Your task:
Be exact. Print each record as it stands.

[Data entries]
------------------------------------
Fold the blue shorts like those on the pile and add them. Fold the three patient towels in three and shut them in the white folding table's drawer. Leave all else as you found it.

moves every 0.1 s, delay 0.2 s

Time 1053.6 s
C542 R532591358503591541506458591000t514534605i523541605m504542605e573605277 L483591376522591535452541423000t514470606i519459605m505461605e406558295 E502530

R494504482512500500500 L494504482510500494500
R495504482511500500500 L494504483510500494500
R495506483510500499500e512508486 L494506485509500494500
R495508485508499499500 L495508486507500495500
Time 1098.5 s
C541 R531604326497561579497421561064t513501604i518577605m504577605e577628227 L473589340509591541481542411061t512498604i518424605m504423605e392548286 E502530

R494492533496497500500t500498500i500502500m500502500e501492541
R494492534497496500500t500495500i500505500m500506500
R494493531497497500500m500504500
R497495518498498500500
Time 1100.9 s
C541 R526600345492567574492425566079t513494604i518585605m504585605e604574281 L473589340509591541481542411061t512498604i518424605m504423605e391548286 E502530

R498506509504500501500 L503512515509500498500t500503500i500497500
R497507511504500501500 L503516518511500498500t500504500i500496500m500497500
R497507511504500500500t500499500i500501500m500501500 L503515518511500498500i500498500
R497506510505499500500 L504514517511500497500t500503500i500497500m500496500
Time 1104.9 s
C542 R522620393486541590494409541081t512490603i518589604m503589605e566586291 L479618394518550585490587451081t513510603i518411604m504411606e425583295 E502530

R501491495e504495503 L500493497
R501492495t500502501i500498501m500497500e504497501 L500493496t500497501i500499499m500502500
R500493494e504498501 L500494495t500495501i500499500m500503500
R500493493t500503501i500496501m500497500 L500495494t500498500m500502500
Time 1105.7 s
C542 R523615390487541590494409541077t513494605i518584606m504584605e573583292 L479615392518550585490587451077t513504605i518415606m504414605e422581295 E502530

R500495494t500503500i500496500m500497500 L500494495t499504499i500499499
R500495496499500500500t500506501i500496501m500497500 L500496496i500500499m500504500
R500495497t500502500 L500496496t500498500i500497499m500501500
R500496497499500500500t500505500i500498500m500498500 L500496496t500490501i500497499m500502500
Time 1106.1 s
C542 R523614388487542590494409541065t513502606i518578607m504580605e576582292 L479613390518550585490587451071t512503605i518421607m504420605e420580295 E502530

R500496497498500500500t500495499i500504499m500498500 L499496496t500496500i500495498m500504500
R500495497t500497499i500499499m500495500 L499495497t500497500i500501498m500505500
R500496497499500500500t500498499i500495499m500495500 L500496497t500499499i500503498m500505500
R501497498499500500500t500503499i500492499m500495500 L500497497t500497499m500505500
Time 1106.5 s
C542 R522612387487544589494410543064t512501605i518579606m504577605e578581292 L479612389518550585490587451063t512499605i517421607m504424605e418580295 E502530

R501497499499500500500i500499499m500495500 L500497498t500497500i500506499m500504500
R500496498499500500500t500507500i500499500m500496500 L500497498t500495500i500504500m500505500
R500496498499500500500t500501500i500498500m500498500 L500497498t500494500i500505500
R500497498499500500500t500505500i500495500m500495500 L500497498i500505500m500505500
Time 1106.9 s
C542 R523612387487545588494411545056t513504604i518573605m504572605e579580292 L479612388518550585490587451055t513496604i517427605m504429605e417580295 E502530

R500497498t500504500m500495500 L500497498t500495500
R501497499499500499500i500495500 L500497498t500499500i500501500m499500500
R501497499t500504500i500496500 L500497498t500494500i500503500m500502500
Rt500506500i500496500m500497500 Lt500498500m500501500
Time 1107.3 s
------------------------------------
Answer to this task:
Fold the blue shorts like those on the pile and add them. Fold the three patient towels in three and shut them in the white folding table's drawer. Leave all else as you found it.

moves every 0.1 s, delay 0.2 s

Time 1053.6 s
C542 R532591358503591541506458591000t514534605i523541605m504542605e573605277 L483591376522591535452541423000t514470606i519459605m505461605e406558295 E502530

R494504482512500500500 L494504482510500494500
R495504482511500500500 L494504483510500494500
R495506483510500499500e512508486 L494506485509500494500
R495508485508499499500 L495508486507500495500
Time 1098.5 s
C541 R531604326497561579497421561064t513501604i518577605m504577605e577628227 L473589340509591541481542411061t512498604i518424605m504423605e392548286 E502530

R494492533496497500500t500498500i500502500m500502500e501492541
R494492534497496500500t500495500i500505500m500506500
R494493531497497500500m500504500
R497495518498498500500
Time 1100.9 s
C541 R526600345492567574492425566079t513494604i518585605m504585605e604574281 L473589340509591541481542411061t512498604i518424605m504423605e391548286 E502530

R498506509504500501500 L503512515509500498500t500503500i500497500
R497507511504500501500 L503516518511500498500t500504500i500496500m500497500
R497507511504500500500t500499500i500501500m500501500 L503515518511500498500i500498500
R497506510505499500500 L504514517511500497500t500503500i500497500m500496500
Time 1104.9 s
C542 R522620393486541590494409541081t512490603i518589604m503589605e566586291 L479618394518550585490587451081t513510603i518411604m504411606e425583295 E502530

R501491495e504495503 L500493497
R501492495t500502501i500498501m500497500e504497501 L500493496t500497501i500499499m500502500
R500493494e504498501 L500494495t500495501i500499500m500503500
R500493493t500503501i500496501m500497500 L500495494t500498500m500502500
Time 1105.7 s
C542 R523615390487541590494409541077t513494605i518584606m504584605e573583292 L479615392518550585490587451077t513504605i518415606m504414605e422581295 E502530

R500495494t500503500i500496500m500497500 L500494495t499504499i500499499
R500495496499500500500t500506501i500496501m500497500 L500496496i500500499m500504500
R500495497t500502500 L500496496t500498500i500497499m500501500
R500496497499500500500t500505500i500498500m500498500 L500496496t500490501i500497499m500502500
Time 1106.1 s
C542 R523614388487542590494409541065t513502606i518578607m504580605e576582292 L479613390518550585490587451071t512503605i518421607m504420605e420580295 E502530

R500496497498500500500t500495499i500504499m500498500 L499496496t500496500i500495498m500504500
R500495497t500497499i500499499m500495500 L499495497t500497500i500501498m500505500
R500496497499500500500t500498499i500495499m500495500 L500496497t500499499i500503498m500505500
R501497498499500500500t500503499i500492499m500495500 L500497497t500497499m500505500
Time 1106.5 s
C542 R522612387487544589494410543064t512501605i518579606m504577605e578581292 L479612389518550585490587451063t512499605i517421607m504424605e418580295 E502530

R501497499499500500500i500499499m500495500 L500497498t500497500i500506499m500504500
R500496498499500500500t500507500i500499500m500496500 L500497498t500495500i500504500m500505500
R500496498499500500500t500501500i500498500m500498500 L500497498t500494500i500505500
R500497498499500500500t500505500i500495500m500495500 L500497498i500505500m500505500
Time 1106.9 s
C542 R523612387487545588494411545056t513504604i518573605m504572605e579580292 L479612388518550585490587451055t513496604i517427605m504429605e417580295 E502530

R500497498t500504500m500495500 L500497498t500495500
R501497499499500499500i500495500 L500497498t500499500i500501500m499500500
R501497499t500504500i500496500 L500497498t500494500i500503500m500502500
Rt500506500i500496500m500497500 Lt500498500m500501500
Time 1107.3 s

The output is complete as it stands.